Note: this post is a guest post by Jerome Kelleher. Please also
see his letter to Bioinformatics
on this topic.
Overview
- Many journals provide a mechanism to publish computer
programs in the form of application notes or software
articles. These notes
are subject to peer review, but there is no explicit
requirement that the quality of the application be
taken into account.
- Even if reviewers examine the source code, there is no
reason to expect that they can provide an informed
opinion on its quality. Reviewers are experts in the
application domain but not necessarily in the programming
language(s) in question.
- A system of lightweight code review would greatly improve
the quality of the applications available to the
community, and incentivize well-written code. Along with
the existing scientific review, source code for an application
should be reviewed by an expert programmer who would provide
an opinion on the overall quality of the application, as well
as feedback to the developers on how it may be improved. The
code reviewer would not be expected to understand the application
in any deep sense, and would provide feedback only on the
obvious signals of quality, such as structure, style,
consistency, installation instructions, portability,
user interface design and so on.
- Since code reviewers do not need to understand the application
domain they can be drawn
from the wider developer community.
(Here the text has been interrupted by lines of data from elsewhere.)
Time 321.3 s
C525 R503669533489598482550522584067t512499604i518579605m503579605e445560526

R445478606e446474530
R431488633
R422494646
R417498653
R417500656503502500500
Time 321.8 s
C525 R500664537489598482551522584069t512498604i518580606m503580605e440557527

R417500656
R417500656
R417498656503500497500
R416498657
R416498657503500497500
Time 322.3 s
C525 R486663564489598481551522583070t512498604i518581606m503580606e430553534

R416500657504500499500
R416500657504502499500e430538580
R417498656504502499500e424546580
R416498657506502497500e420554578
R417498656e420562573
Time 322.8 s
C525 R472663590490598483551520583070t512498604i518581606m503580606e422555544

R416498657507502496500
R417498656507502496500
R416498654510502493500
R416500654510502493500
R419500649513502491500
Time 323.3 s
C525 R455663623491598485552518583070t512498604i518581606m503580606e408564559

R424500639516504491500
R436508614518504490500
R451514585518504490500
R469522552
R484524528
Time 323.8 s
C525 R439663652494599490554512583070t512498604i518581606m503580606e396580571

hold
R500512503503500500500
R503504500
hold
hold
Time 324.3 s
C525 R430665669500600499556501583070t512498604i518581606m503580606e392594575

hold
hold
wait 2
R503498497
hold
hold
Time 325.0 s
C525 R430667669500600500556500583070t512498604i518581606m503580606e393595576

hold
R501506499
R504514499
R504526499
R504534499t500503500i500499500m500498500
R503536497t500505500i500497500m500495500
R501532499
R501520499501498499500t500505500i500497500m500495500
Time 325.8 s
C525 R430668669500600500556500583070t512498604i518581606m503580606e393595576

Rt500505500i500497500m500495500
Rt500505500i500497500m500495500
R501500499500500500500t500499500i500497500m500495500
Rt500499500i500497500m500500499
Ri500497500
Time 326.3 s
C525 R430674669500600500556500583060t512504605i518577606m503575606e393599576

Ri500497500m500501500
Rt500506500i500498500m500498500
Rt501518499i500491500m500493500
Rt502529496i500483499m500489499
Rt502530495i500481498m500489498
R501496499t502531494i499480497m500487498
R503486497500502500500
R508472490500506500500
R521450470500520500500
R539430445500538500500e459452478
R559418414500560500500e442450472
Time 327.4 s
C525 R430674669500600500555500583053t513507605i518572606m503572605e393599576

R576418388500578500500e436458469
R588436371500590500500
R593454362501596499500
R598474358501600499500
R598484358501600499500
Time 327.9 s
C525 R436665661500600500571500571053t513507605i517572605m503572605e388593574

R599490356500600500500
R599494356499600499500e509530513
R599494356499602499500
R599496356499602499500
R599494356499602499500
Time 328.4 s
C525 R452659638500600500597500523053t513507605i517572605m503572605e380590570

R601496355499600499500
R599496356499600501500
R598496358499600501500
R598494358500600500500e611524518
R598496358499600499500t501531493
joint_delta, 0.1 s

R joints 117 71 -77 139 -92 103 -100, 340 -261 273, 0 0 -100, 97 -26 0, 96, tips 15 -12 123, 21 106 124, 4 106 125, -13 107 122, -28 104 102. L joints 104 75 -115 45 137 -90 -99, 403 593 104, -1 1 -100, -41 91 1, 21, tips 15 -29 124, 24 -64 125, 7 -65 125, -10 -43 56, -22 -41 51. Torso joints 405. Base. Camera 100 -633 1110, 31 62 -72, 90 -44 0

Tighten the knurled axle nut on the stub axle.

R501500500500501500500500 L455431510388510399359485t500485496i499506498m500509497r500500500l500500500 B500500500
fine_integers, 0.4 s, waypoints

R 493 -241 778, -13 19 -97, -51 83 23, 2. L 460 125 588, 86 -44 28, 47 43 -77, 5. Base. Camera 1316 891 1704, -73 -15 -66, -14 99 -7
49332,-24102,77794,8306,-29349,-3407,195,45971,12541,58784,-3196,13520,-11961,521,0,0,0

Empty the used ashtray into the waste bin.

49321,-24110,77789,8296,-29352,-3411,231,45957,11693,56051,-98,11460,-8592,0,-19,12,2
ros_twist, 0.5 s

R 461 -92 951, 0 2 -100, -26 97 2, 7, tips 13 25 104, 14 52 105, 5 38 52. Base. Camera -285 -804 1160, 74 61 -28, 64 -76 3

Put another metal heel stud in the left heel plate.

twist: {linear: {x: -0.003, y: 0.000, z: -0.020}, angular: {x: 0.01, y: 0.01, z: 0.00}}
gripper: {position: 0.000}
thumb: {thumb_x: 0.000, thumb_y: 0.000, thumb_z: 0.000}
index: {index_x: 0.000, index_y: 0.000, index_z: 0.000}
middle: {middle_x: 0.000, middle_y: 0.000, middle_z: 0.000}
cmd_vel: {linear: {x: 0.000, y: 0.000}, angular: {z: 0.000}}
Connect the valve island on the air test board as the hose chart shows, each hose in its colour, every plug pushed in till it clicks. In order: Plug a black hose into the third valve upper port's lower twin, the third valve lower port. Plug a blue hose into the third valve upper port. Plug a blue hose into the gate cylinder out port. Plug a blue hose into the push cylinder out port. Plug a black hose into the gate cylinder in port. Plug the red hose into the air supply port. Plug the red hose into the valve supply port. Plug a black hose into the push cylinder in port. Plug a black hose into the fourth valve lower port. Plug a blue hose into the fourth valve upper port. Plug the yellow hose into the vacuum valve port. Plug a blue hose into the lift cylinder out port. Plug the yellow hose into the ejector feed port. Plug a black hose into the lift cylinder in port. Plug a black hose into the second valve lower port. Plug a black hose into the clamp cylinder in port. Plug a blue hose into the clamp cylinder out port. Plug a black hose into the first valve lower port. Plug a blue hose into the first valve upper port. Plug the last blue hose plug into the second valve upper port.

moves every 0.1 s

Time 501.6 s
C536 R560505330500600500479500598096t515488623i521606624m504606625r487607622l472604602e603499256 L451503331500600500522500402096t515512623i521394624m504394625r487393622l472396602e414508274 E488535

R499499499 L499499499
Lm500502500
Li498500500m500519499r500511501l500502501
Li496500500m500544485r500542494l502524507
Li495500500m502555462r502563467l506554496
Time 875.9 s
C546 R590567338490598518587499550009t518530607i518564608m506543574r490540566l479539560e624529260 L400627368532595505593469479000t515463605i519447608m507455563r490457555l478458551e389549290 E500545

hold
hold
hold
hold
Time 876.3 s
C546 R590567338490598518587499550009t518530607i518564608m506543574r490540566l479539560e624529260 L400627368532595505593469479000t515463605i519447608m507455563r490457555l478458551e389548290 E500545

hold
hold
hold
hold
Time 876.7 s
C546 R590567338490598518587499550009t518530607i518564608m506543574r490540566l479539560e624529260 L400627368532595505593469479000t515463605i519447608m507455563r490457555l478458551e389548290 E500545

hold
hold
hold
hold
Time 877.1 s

Ideally, contributors
to free and open source projects should be recruited, since these
are people with verifiable expertise and a history of contributing
their time to a common good. Reviews should not be too
time-consuming (a maximum of one hour, say), and there should
be public acknowledgement of a reviewer's contribution to a
journal.
- The benefits would be an immediate improvement in the quality
of published applications. The majority of problems in scientific
applications not caused by fundamental errors in the
methods, but by superficial issues that arise through
inexperience. Introducing this limited form of code review
would also yield valuable insights for the larger goal
of making all scientific code subject to peer review.
The problem
A couple of years ago, I reviewed an application note for Bioinformatics.
As part of the review process, I downloaded the Python source code and examined
it to get a feel for the quality of the application. It was so poorly written
that I immediately formed the judgment that this application could not
be trusted, and should be immediately rejected.
The source code showed clear evidence of being written by
an unsupervised novice programmer. For example, one function
took 25 parameters and was 1130 lines long. Within this function,
there were 107 conditional statements, indented by up to 9 levels.
The same 18 lines of code were repeated (complete with
identical comments) thirty six times, with only integer constants
changing between each repeated block.
Basic mistakes such as these had been made throughout the
code base.
The application note was rejected, as the other reviewers also had
serious issues with the work. Neither of them, however,
brought up the issue of the quality of the code, which in my opinion
was sufficient grounds for rejection, regardless of whether
the application appeared to work or not. The peer review system
worked in this instance, but it had failed before. This particular
application had been published by another journal (the authors
had been seeking a "version 2.0" publication at Bioinformatics),
and had been used and cited in several papers.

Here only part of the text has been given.